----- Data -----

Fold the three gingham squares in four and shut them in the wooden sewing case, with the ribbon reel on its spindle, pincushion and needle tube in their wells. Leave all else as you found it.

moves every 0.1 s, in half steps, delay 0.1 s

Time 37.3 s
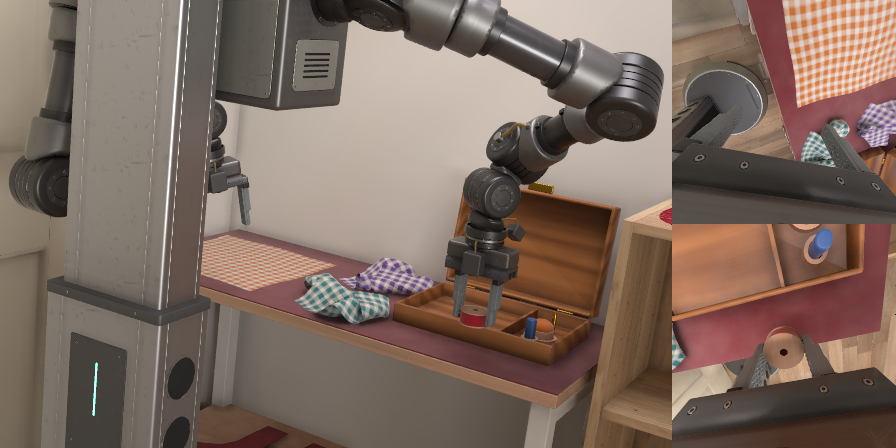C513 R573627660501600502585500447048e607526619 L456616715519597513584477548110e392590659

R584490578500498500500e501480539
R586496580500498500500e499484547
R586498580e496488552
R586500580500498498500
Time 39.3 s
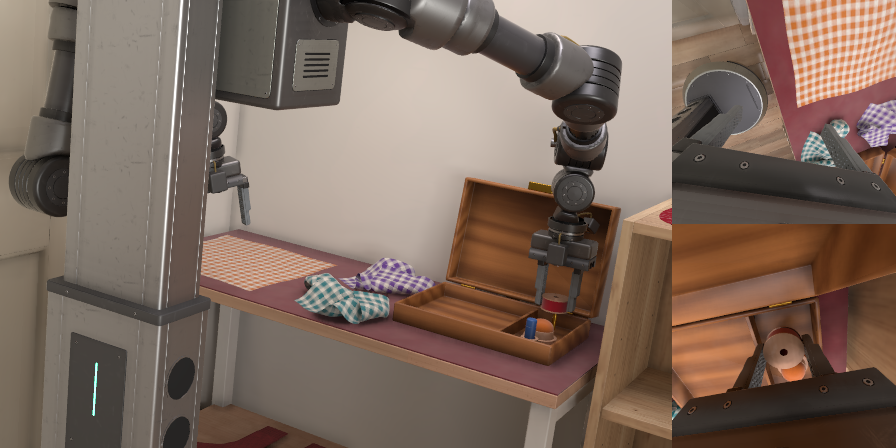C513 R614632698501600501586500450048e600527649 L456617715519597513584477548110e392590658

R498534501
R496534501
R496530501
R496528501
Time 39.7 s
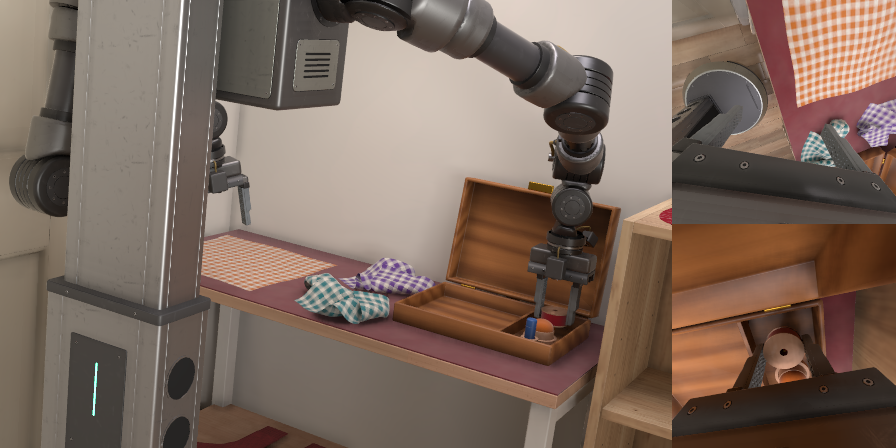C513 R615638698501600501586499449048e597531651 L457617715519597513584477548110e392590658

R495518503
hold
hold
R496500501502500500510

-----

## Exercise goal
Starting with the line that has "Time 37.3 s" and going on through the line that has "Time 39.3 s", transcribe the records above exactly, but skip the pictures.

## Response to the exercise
Time 37.3 s
C513 R573627660501600502585500447048e607526619 L456616715519597513584477548110e392590659

R584490578500498500500e501480539
R586496580500498500500e499484547
R586498580e496488552
R586500580500498498500
Time 39.3 s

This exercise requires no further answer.